Source code in swarmauri_signing_pgp/pgp_signer.py

async def sign_bytes(
    self,
    key: KeyRef,
    payload: bytes,
    *,
    alg: Optional[Alg] = None,
    opts: Optional[Mapping[str, object]] = None,
) -> Sequence[Signature]:
    """Create a detached OpenPGP signature for raw bytes.

    Args:
        key (KeyRef): Reference to the private key used for signing.
        payload (bytes): Data to sign.
        alg (Optional[Alg]): Requested algorithm, defaults to ``"OpenPGP"``.
        opts (Optional[Mapping[str, object]]): Additional options such as
            ``passphrase`` for locked keys.

    Returns:
        Sequence[Signature]: A list containing the generated signature.

    Raises:
        RuntimeError: If the private key is locked and no passphrase is provided.
        ValueError: If an unsupported algorithm is requested.
    """

    _ensure_pgpy()
    if alg not in (None, "OpenPGP"):
        raise ValueError("Unsupported alg for PgpEnvelopeSigner.")
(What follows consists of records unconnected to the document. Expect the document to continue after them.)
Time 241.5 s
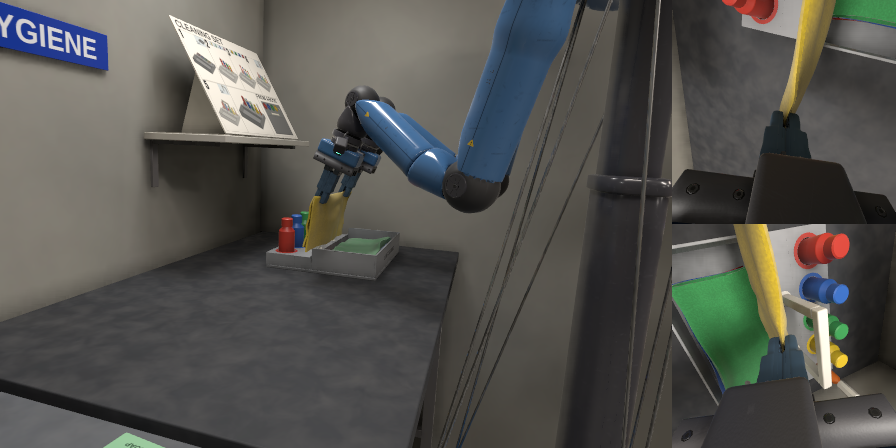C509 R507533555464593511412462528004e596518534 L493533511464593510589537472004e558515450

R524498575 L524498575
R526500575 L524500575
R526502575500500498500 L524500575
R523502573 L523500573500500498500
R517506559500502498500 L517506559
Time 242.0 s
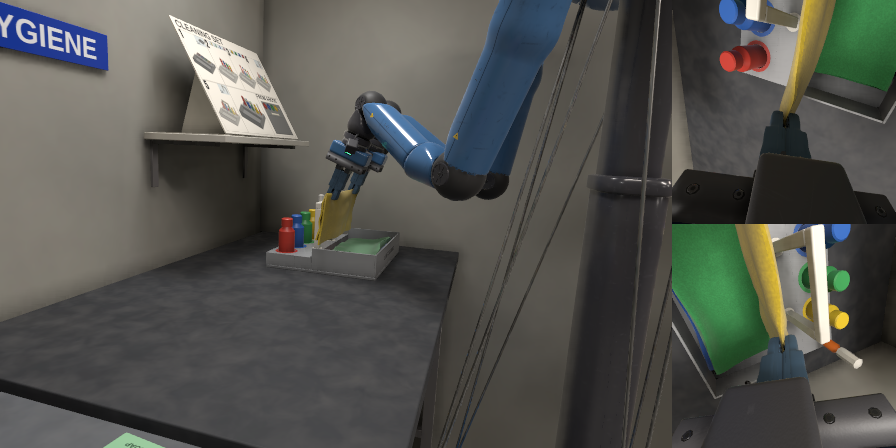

    k = self._load_private_key(key, opts)
    must_unlock = getattr(k, "is_unlocked", True) is False
    if must_unlock:
        pw = (opts or {}).get("passphrase")
        if not isinstance(pw, (str, bytes)):
            raise RuntimeError(
                "PGP private key is locked; supply opts['passphrase']."
            )
        k.unlock(pw)

    sig = k.sign(payload, detached=True)
    kid = str(k.fingerprint)
    sig_bytes = bytes(sig.__bytes__())
    sig_asc = str(sig)
    return [
        _Sig({"alg": "OpenPGP", "kid": kid, "sig": sig_bytes, "armored": sig_asc})
    ]

verify_bytes `async`

verify_bytes(
    payload, signatures, *, require=None, opts=None
)

Verify detached OpenPGP signatures against raw bytes.

PARAMETER	DESCRIPTION
`payload`	Signed data. TYPE: `bytes`
`signatures`	Signatures to validate. TYPE: `Sequence[Signature]`
`require`	Verification requirements such as `min_signers`. TYPE: `Optional[Mapping[str, object]]` DEFAULT: `None`
`opts`	Options containing public keys in `pubkeys`. TYPE: `Optional[Mapping[str, object]]` DEFAULT: `None`

RETURNS	DESCRIPTION
`bool`	`True` if the signatures satisfy the requirements, `False` otherwise. TYPE: `bool`

RAISES	DESCRIPTION
`TypeError`	If an unsupported public key is supplied in `opts`.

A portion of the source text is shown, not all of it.